Et comme c'était un poste à vie, cela signifiait que tous les anciens grands prêtres, sauf celui en exercice, étaient morts.
« C'est pour ça qu'il vit comme un mendiant. Il dissimule son identité grâce à son ridicule bégaiement. »
« Oh….D'ailleurs, cela me rappelle, mon Seigneur. J'ai un point que je souhaite vérifier avec vous. »
Phermos soudain éleva la voix.
« C'est un peu difficile de faire semblant de ne rien savoir alors que tout est si évident sous mes yeux. Dois-je donc procéder en supposant que vous faisiez autrefois partie de la maison royale Gainers, mon Seigneur ? »
« Je m'attendais à ce que tu trouves la solution un jour ou l'autre.
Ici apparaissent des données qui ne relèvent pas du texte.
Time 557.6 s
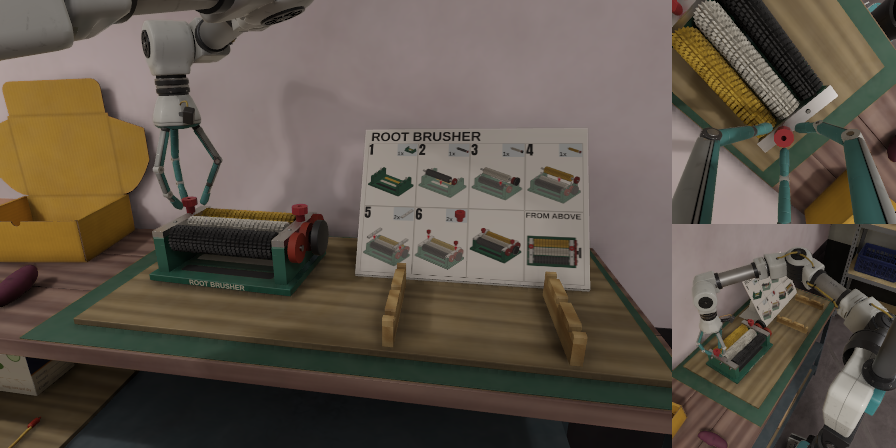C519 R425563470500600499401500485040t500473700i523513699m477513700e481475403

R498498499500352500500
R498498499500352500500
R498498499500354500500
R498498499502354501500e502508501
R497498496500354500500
Bien que ton ignorance concernant l'identité de Manau me surprenne. »
Du point de vue de Phermos, entendre qu'il était censé « trouver » seul semblait à la fois impoli et injuste.
« Dans ce cas, pourquoi n'avez-vous rien voulu dire plus tôt ? On dirait que vous prenez plaisir à me tourmenter exprès. »
Et après un court silence, la réponse de Black tarda un peu à arriver.
« ……Je n'avais aucune intention de laisser quiconque le savoir. Mais j'ai été pris au dépourvu par la réapparition soudaine de noms comme Henton et Manau. »
C'était la vérité en entier.
Outre le fait qu'il tentait de maintenir le passé et son identité secrets, il n'avait jamais menti une seule fois à Rienne.
« Je sais que mon nom provoquerait un appel au sang, et je ne le voulais pas. Je ne voulais pas que la princesse Rienne l'apprenne, et j'en ressens encore la même chose……Non, c'est plus que jamais le cas. » Black laissa échapper un long et lourd soupir.
« Je voulais juste reprendre ce qui m'appartenait. Autant que possible. »
Plus de vingt ans s'étaient écoulés, et il n'était pas assez idiot pour croire pouvoir retrouver son poste. Il ne restait plus aucune place pour le nom des Gainers au Nauk, et il ne vivrait plus jamais en tant que prince Fernand. Il ne souhaitait d'ailleurs pas retourner à une vie princière après tout ce temps.
La raison pour laquelle il voulait retrouver le contrôle du Nauk relevait de tout autre chose. C'était comme un instinct qui l'appelait chez lui, un instinct qu'il n'avait pas pu couper étant adolescent, bien qu'il y ait essayé. Après tout, il n'était qu'un homme, et tous les humains désirent un endroit où revenir.
Mais en dehors du Nauk, il n'avait aucun autre lieu qu'il puisse considérer comme son foyer.
Et pis encore, il y avait quelque chose venu du passé qui restait auprès de lui, s'accrochant à lui avec une totale persistance.
Bien qu'il ne soit plus du tout la même personne qu'à l'époque, dans le regard de son jeune moi, sa promise était comme une silhouette mystérieuse et délicieuse – infiniment insaisissable cependant tirante vers l'avant, comme si elle l'emportait en un vol lointain hors de sa forêt solitaire.
La citation qui sert de titre à ce chapitre fait généralement référence aux oiseaux, comme les pigeons voyageurs dressés à revenir à un point fixe. Peu importe où ils vont, à quelle distance ils voyagent ou combien de temps ils restent absents, ils possèdent toujours un certain instinct qui les appelle à rentrer « chez eux », pour ainsi dire. C'est l'expression employée par Black pour décrire ses sentiments.